Die nationalsozialistische Machtübernahme machte den vielseitigen Radsport-Aktivitäten jäh ein Ende. 1933 wurden die Arbeiter Radfahrervereine aufgelöst, in Schifferstadt war das der 1904 gegründete Verein Frisch auf. Die anderen Radfahrvereine mussten sich zwangsvereinigen: Seit Mai 1939 firmierten die vier Schifferstadter sporttreibenden Vereine TV 1885, FSV 13/23, VfK und Radfahrervereinigung Wanderlust 1897/1921 - unter dem Dach eines Vereins für Leibesübungen (VfL). Im Zweiten Weltkrieg lief sportlich gar nichts mehr. 1945 verhängte die Militärbehörde der französischen Besatzungszone Ausgangssperre und Versammlungsverbot. Der radsportbegeisterten Kommandantur aber haben es die Schifferstadter zu verdanken, dass sich am 27.7.1946 im Gasthaus Zum Wilden Mann der Radfahrerverein Staubwolke gründen konnte. Mit Genehmigung der Militärregierung organisierte man schon am 13.Oktober 1946 das erste Straßenrennen auf der Strecke Mannheimer Straße Raiffeisenstraße Friedhofstraße. Am 20. Juli 1947 fand die erste Kriteriumsmeisterschaft des Pfälzischen Radfahrerbundes (PRB) auf dieser Strecke statt. Es folgten Sportwerbetage, Hometrainerrennen und Vereinsbälle. Am 17. Dezember 1949 gründete sich im Gasthaus Zum Löwengarten die Radfahrervereinigung 1897 aus dem Zusammenschluss von Staubwolke und Mitgliedern der ehemaligen Wanderlust. Das gab dem lokalen Radsport enormen Auftrieb. Die Rennfahrer-Crew Egon Lochner, Karl Wende, Heinz Schmitt und Pius Koch verstärkten die "Youngster" Siegfried Titze und Otto Funk. Im Saalsport konnten dank intensivem Training die Kunstrad-Zweier Walter Frisch /Otto Keßler in der Aktivenklasse und Werner Weiß /Gerhard Magin in der Jugendklasse (später auch als Aktive) zahlreiche Pfalzmeistertitel nach Schifferstadt holen. Weiß/Magin qualifizierten sich 1953 für die Deutsche Meisterschaft und belegten in Hamburg den 7. Platz, 1955 in Passau einen 9. Platz. Sehr erfolgreich war in diesen Jahren neben der Mädchen Zweiermannschaft auch der Sechserreigen.

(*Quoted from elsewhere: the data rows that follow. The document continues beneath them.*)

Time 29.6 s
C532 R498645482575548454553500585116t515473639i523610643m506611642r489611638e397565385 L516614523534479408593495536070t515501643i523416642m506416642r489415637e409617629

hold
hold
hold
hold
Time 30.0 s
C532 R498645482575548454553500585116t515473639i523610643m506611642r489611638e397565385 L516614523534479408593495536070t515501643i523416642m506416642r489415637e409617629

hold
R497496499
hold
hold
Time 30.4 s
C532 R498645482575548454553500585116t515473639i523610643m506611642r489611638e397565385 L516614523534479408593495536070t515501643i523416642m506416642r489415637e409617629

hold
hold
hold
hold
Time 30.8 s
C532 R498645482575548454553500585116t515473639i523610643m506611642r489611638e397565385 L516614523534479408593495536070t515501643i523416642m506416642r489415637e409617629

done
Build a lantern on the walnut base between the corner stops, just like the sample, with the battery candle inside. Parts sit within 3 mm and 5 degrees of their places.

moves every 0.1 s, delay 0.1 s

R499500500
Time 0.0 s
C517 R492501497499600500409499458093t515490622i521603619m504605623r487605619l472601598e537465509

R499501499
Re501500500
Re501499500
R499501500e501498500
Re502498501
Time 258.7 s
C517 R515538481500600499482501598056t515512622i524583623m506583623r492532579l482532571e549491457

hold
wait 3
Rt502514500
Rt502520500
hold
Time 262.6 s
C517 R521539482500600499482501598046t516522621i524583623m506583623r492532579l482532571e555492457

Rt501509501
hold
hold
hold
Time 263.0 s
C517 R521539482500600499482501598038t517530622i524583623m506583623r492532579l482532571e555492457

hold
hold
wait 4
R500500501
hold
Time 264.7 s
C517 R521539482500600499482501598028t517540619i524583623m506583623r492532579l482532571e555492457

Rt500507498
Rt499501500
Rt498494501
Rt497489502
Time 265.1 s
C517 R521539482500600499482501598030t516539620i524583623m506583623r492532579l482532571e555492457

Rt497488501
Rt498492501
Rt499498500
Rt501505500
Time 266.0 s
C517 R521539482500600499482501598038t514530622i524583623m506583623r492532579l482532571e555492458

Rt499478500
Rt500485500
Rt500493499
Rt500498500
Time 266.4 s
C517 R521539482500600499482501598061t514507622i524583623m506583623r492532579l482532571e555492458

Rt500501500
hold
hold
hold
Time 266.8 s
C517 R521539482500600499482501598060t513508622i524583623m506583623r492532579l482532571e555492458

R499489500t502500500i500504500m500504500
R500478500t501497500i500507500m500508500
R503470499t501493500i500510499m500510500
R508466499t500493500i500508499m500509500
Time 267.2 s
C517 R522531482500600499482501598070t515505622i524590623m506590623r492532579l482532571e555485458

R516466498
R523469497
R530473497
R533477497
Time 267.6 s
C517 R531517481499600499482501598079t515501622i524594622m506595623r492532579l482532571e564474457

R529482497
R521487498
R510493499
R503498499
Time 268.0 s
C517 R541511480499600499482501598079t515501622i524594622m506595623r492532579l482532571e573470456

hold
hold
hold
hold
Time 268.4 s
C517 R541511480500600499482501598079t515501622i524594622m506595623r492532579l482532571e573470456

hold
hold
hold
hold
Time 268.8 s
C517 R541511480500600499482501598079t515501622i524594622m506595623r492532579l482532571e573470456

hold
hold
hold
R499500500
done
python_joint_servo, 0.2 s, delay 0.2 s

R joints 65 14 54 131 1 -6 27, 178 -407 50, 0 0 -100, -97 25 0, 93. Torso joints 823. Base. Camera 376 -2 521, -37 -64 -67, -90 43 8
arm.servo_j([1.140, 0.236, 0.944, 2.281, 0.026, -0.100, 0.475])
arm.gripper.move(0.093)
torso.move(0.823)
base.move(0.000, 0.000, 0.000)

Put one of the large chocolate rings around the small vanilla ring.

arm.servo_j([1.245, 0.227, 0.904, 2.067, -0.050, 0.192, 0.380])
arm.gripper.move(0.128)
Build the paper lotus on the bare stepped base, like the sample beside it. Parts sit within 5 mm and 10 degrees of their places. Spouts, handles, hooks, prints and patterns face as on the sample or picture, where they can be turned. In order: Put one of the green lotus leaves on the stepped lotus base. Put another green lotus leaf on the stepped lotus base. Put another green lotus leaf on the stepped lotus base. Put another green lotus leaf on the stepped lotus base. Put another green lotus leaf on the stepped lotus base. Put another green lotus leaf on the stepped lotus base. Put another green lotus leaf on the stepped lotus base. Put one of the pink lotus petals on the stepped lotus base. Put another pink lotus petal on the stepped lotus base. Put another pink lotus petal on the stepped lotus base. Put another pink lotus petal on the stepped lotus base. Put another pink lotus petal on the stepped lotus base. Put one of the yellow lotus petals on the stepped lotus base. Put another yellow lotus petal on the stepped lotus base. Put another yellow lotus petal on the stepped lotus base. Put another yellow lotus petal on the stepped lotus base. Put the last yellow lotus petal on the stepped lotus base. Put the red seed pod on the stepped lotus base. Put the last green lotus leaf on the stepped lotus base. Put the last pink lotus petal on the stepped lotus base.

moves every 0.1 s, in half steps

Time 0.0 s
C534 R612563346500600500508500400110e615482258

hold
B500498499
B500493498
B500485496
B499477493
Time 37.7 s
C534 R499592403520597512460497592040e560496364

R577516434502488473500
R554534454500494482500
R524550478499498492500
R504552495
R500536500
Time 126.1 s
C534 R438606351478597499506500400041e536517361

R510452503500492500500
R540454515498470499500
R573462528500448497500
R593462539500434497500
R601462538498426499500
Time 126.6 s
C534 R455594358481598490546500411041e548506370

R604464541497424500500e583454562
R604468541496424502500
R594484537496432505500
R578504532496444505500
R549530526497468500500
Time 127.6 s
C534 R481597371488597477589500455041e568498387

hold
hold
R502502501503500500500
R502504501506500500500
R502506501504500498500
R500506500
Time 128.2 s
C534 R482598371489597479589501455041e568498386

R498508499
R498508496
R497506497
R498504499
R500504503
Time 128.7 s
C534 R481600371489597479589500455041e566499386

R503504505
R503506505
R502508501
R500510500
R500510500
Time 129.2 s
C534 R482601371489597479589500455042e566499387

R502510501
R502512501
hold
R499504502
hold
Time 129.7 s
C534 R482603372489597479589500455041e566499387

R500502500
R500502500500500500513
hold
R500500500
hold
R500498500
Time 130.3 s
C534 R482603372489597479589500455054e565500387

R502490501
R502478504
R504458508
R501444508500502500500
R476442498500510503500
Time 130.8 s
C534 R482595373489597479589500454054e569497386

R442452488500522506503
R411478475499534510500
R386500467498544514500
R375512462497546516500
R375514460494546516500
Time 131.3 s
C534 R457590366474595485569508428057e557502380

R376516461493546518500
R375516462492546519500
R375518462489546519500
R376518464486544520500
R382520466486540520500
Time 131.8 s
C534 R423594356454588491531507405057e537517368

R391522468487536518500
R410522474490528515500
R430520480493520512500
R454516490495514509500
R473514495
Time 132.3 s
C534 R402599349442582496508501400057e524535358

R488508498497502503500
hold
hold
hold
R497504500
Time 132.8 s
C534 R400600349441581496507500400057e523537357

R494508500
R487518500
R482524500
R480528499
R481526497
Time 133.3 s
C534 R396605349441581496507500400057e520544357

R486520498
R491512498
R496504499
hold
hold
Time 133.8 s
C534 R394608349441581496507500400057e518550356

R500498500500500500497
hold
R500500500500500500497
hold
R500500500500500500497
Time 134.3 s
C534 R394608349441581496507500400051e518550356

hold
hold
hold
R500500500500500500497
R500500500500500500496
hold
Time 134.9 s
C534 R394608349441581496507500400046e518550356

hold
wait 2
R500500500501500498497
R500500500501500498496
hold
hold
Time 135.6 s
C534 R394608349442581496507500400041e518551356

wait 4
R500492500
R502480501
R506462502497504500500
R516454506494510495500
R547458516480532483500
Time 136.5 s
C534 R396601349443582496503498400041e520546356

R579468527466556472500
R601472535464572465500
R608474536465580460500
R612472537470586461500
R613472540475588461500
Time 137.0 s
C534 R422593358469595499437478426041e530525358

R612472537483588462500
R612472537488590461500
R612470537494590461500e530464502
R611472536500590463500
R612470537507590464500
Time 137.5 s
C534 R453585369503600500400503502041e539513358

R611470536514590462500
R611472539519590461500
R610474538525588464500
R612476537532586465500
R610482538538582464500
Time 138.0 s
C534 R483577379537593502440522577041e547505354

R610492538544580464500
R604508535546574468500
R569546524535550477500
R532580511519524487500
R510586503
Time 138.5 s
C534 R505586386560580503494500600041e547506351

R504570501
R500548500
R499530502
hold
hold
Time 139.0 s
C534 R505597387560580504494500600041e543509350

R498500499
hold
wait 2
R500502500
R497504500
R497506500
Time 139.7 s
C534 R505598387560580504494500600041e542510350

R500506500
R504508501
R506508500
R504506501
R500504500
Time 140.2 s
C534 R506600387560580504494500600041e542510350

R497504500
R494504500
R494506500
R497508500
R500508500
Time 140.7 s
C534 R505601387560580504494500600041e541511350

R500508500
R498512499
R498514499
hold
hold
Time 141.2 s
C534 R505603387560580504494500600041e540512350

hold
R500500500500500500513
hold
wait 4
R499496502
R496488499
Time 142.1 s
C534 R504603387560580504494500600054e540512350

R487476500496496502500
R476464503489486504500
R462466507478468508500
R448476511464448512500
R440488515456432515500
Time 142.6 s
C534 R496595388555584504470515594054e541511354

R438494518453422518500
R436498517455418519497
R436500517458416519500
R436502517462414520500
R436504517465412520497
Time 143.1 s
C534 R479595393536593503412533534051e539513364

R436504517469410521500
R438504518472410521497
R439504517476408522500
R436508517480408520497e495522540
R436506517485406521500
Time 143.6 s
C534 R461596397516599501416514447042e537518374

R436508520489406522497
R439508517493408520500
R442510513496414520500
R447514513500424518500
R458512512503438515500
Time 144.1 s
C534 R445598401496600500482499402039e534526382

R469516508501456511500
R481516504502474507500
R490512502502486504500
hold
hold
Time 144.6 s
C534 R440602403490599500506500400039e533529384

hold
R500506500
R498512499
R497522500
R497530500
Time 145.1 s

...die zwei Säulen des Vereins heute ...

In den 1960ern sackte das Interesse am Radsport bundesweit ab. 1976 ging es, tatkräftig gefördert durch den Vorsitzenden Walter Frisch, auch in Schifferstadt wieder aufwärts: Die Kunstradabteilung fuhr schon ab 1978/79 Erfolge in den Schüler und Jugendklassen ein. Seit 1978 sind die Rennen um den "Großen Rettichfestpreis" fester Bestandteil des Rettichfests. Mit national und international bekannten Sportlern besetzte Starterlisten unterstreichen die hohe Akzeptanz und Qualität dieser Veranstaltung. Im Gefolge der Trimm Dich Aktion nahm nicht nur das Volksradfahren Fahrt auf. Das Radtourenfahren rollte an. Seit 1979 organisiert die RV 1897 die Radtourenfahrt "Nördliche Weinstraße aus. 1980 bildete sich dann eine vereinseigene Radtouristik-Abteilung, nahm bald den Kampf um die Punkte auf, startete z. B. in die "Dreiländerfahrt". Seit 1985 von Hermann Fouquet betreut, wuchs die Gruppe stetig an. Die RTF Fahrt Nördliche Weinstraße avancierte inzwischen zum "Klassiker" im bundesdeutschen Radtouristikkalender. Seit 1987 pflegen die Radtourenfahrer freundschaftlichen Kontakte zum RSC 1977 Aichach, tauschten 1992 Partnerschaftsurkunden aus - noch vor der offiziellen Partnerschaft der beiden Städte!

Mit stetig steigenden Mitgliederzahlen in der RTF-Gruppe und durch die unterschiedlichen Leistungstärken der Fahrer wurde 2005 die RTF-Abteilung in zwei Team-Gruppen (Piano; Speed) geteilt. In 2007 wurden diese sogar um eine weiter Gruppe (Medium) erweitert.
Desweiteren entstand eine mitgliederstarke Damenradsportgruppe.
In der Kunstradabteilung wurde 2005 eine Einrad-Gruppe ins Leben gerufen.

An der Spitze sitzen ...

Nach dem plötzlichen Tod des 1.Vorsitzenden Ludwig Schuster 1996 wurde im neu erbauten Vereinsheim am 17. Januar 1997 mit Dr. Horst Atteln, Gerhard Magin und Karl Wende die Vorstandschaft erstmals nach der neuen Satzung als drei gleichberechtigte Vorsitzende gewählt. Nach Karl Wendes Tod trat im Jahr 1998 Wolfram Demmerle an seine Stelle.

Am 14. April 2016 wählte die Mitgliederversammlung im Vereinsheim der RV 1897 e.V. die jetzige Vorstandschaft:

Martin Starck, Rick Turner und Jürgen Weinacht.

Die Vorstandschaft wird unterstützt vom Kassier Mike Schröck und Schriftführer Jürgen Weiler; sowie von einem starken Vereins-Ausschussteam.

Für die Kunstrad-Abteilung ist Frau Marliese Schuster verantwortlich.

Stand 18.4.2016 zählt die RV 1897 e.V. 211 Mitglieder.